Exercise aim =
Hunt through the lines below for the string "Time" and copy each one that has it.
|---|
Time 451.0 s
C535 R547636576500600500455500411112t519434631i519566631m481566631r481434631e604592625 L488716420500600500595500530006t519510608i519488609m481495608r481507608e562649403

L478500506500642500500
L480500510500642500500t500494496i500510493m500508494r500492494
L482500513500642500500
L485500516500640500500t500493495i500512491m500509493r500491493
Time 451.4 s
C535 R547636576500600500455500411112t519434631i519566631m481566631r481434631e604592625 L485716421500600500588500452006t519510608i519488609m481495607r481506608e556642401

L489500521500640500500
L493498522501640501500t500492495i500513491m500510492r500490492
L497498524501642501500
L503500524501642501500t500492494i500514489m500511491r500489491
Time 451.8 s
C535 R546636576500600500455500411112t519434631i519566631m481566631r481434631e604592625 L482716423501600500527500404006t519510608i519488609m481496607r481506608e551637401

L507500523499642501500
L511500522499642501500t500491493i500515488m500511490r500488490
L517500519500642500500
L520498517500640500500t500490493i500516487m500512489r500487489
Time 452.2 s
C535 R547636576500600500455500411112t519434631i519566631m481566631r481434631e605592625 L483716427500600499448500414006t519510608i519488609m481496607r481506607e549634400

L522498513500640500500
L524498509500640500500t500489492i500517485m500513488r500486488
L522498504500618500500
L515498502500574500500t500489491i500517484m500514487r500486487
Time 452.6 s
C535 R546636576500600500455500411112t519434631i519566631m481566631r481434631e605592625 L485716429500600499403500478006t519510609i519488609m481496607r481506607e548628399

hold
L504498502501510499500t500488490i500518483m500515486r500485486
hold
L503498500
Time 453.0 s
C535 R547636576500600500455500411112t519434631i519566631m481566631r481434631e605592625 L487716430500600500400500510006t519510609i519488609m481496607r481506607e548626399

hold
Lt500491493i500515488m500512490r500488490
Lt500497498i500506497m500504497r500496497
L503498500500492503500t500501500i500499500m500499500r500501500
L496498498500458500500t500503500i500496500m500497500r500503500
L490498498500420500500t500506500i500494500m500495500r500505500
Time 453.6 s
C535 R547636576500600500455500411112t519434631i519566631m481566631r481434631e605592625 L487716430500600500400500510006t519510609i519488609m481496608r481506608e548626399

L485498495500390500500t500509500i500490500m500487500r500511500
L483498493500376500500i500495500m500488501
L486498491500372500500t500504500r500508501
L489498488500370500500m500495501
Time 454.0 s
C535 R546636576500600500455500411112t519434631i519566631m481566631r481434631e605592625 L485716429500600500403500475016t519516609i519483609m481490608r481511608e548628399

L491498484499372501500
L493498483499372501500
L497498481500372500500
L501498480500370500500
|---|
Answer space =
Time 451.0 s
Time 451.4 s
Time 451.8 s
Time 452.2 s
Time 452.6 s
Time 453.0 s
Time 453.6 s
Time 454.0 s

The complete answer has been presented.